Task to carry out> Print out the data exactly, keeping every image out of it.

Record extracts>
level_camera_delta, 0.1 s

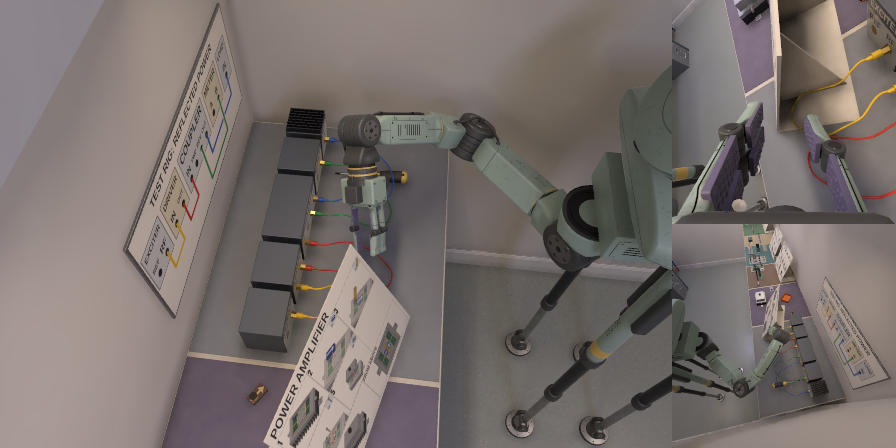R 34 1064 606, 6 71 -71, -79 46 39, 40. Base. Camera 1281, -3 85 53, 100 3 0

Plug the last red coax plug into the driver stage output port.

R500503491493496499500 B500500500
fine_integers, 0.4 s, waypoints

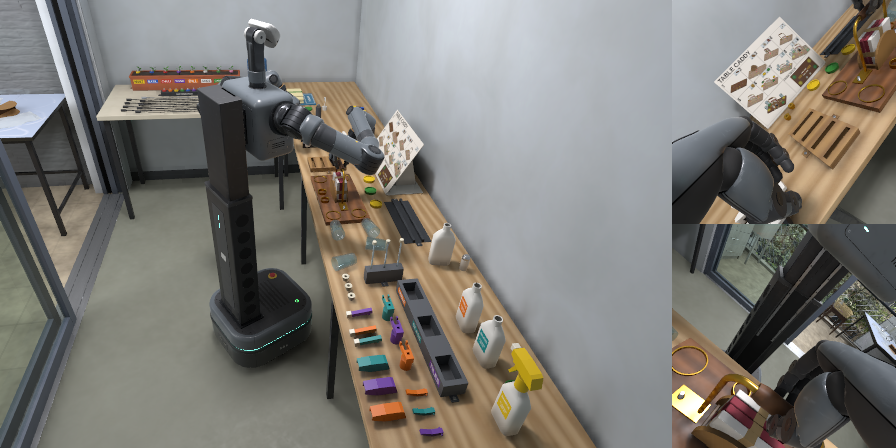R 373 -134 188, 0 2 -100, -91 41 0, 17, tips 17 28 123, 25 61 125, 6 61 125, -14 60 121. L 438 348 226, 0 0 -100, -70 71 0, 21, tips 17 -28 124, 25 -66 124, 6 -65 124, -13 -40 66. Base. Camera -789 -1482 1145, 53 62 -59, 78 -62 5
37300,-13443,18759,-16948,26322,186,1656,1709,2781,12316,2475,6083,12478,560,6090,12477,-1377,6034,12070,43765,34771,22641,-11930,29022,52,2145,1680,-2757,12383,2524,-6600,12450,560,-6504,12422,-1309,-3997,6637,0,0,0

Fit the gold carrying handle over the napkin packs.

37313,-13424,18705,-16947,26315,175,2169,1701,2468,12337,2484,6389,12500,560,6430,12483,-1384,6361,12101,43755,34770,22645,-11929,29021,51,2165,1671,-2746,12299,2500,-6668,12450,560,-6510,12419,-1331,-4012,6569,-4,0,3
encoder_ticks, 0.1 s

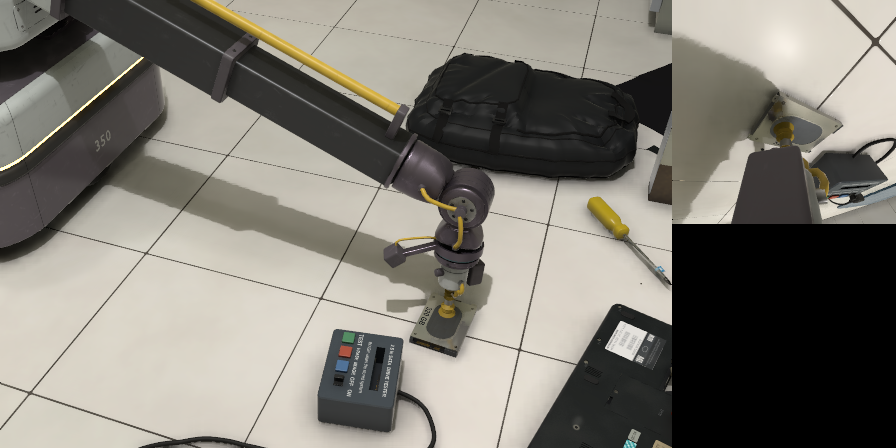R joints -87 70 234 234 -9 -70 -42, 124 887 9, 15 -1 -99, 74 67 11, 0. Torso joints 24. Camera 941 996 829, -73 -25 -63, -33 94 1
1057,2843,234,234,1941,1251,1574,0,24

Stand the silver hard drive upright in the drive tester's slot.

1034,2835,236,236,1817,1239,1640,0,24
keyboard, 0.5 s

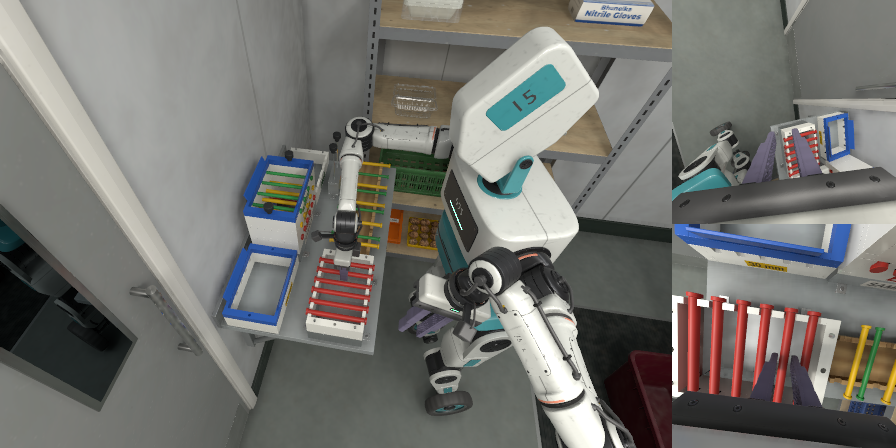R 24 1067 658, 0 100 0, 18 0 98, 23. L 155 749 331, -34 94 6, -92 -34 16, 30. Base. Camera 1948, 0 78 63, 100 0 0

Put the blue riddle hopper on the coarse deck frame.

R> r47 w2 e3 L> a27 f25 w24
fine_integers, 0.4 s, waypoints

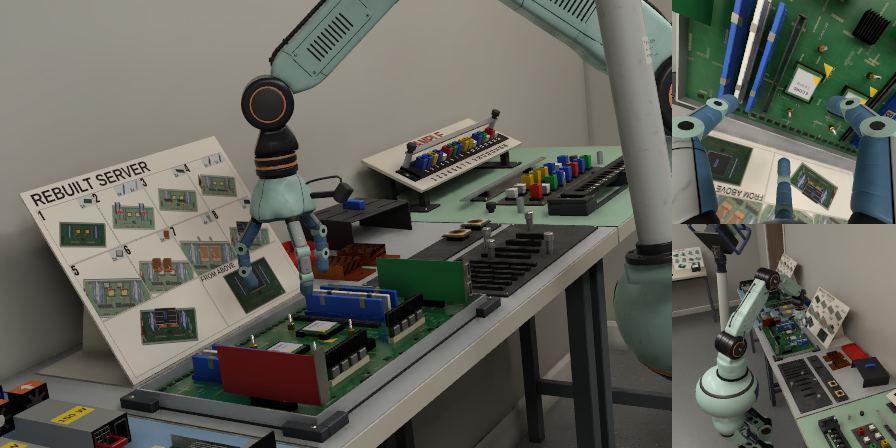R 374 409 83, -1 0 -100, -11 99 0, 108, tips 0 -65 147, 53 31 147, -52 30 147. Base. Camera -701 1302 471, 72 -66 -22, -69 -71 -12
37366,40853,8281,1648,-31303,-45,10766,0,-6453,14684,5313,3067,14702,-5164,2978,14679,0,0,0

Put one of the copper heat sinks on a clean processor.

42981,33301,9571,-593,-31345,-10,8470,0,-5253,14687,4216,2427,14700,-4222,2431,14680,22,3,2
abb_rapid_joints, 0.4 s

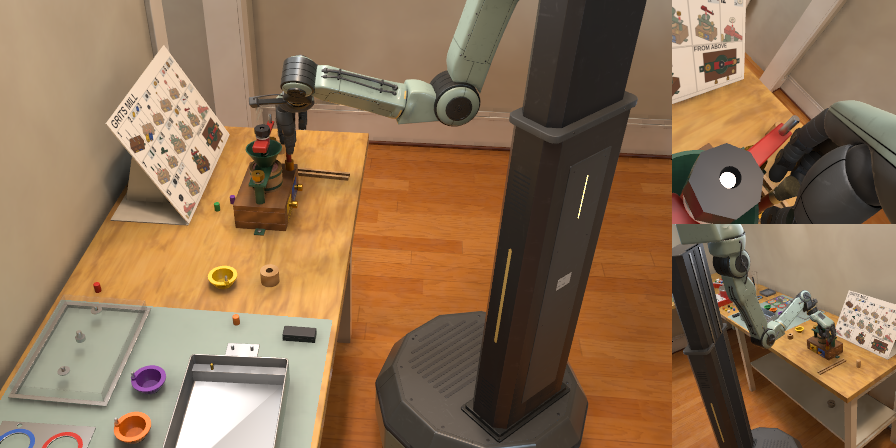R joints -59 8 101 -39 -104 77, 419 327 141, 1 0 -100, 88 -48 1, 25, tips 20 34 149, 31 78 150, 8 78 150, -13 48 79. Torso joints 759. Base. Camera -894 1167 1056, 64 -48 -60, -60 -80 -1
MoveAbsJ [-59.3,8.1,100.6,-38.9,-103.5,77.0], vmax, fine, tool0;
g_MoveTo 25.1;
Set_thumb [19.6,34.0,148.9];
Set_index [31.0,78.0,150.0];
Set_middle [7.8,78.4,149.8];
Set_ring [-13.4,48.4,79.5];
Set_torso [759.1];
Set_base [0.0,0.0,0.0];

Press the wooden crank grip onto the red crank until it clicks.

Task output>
level_camera_delta, 0.1 s

R 34 1064 606, 6 71 -71, -79 46 39, 40. Base. Camera 1281, -3 85 53, 100 3 0

Plug the last red coax plug into the driver stage output port.

R500503491493496499500 B500500500
fine_integers, 0.4 s, waypoints

R 373 -134 188, 0 2 -100, -91 41 0, 17, tips 17 28 123, 25 61 125, 6 61 125, -14 60 121. L 438 348 226, 0 0 -100, -70 71 0, 21, tips 17 -28 124, 25 -66 124, 6 -65 124, -13 -40 66. Base. Camera -789 -1482 1145, 53 62 -59, 78 -62 5
37300,-13443,18759,-16948,26322,186,1656,1709,2781,12316,2475,6083,12478,560,6090,12477,-1377,6034,12070,43765,34771,22641,-11930,29022,52,2145,1680,-2757,12383,2524,-6600,12450,560,-6504,12422,-1309,-3997,6637,0,0,0

Fit the gold carrying handle over the napkin packs.

37313,-13424,18705,-16947,26315,175,2169,1701,2468,12337,2484,6389,12500,560,6430,12483,-1384,6361,12101,43755,34770,22645,-11929,29021,51,2165,1671,-2746,12299,2500,-6668,12450,560,-6510,12419,-1331,-4012,6569,-4,0,3
encoder_ticks, 0.1 s

R joints -87 70 234 234 -9 -70 -42, 124 887 9, 15 -1 -99, 74 67 11, 0. Torso joints 24. Camera 941 996 829, -73 -25 -63, -33 94 1
1057,2843,234,234,1941,1251,1574,0,24

Stand the silver hard drive upright in the drive tester's slot.

1034,2835,236,236,1817,1239,1640,0,24
keyboard, 0.5 s

R 24 1067 658, 0 100 0, 18 0 98, 23. L 155 749 331, -34 94 6, -92 -34 16, 30. Base. Camera 1948, 0 78 63, 100 0 0

Put the blue riddle hopper on the coarse deck frame.

R> r47 w2 e3 L> a27 f25 w24
fine_integers, 0.4 s, waypoints

R 374 409 83, -1 0 -100, -11 99 0, 108, tips 0 -65 147, 53 31 147, -52 30 147. Base. Camera -701 1302 471, 72 -66 -22, -69 -71 -12
37366,40853,8281,1648,-31303,-45,10766,0,-6453,14684,5313,3067,14702,-5164,2978,14679,0,0,0

Put one of the copper heat sinks on a clean processor.

42981,33301,9571,-593,-31345,-10,8470,0,-5253,14687,4216,2427,14700,-4222,2431,14680,22,3,2
abb_rapid_joints, 0.4 s

R joints -59 8 101 -39 -104 77, 419 327 141, 1 0 -100, 88 -48 1, 25, tips 20 34 149, 31 78 150, 8 78 150, -13 48 79. Torso joints 759. Base. Camera -894 1167 1056, 64 -48 -60, -60 -80 -1
MoveAbsJ [-59.3,8.1,100.6,-38.9,-103.5,77.0], vmax, fine, tool0;
g_MoveTo 25.1;
Set_thumb [19.6,34.0,148.9];
Set_index [31.0,78.0,150.0];
Set_middle [7.8,78.4,149.8];
Set_ring [-13.4,48.4,79.5];
Set_torso [759.1];
Set_base [0.0,0.0,0.0];

Press the wooden crank grip onto the red crank until it clicks.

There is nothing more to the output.